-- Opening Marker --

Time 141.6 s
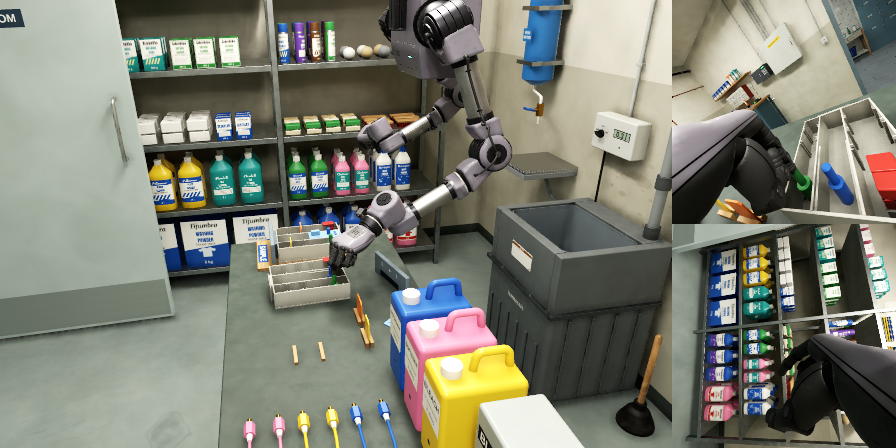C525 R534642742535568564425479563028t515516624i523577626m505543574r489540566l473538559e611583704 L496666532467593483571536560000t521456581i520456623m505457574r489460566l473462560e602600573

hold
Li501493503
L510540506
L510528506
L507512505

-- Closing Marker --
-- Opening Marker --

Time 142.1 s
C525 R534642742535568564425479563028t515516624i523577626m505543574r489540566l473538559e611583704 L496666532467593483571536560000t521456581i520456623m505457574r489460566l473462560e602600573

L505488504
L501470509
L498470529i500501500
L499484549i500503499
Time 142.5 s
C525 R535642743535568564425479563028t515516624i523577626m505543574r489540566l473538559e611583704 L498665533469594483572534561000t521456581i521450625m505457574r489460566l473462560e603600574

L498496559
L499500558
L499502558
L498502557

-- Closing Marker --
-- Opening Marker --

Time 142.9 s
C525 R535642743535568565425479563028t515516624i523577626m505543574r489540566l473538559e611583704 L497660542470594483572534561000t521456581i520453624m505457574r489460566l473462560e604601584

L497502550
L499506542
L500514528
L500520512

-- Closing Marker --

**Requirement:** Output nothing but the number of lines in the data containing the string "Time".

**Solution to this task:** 4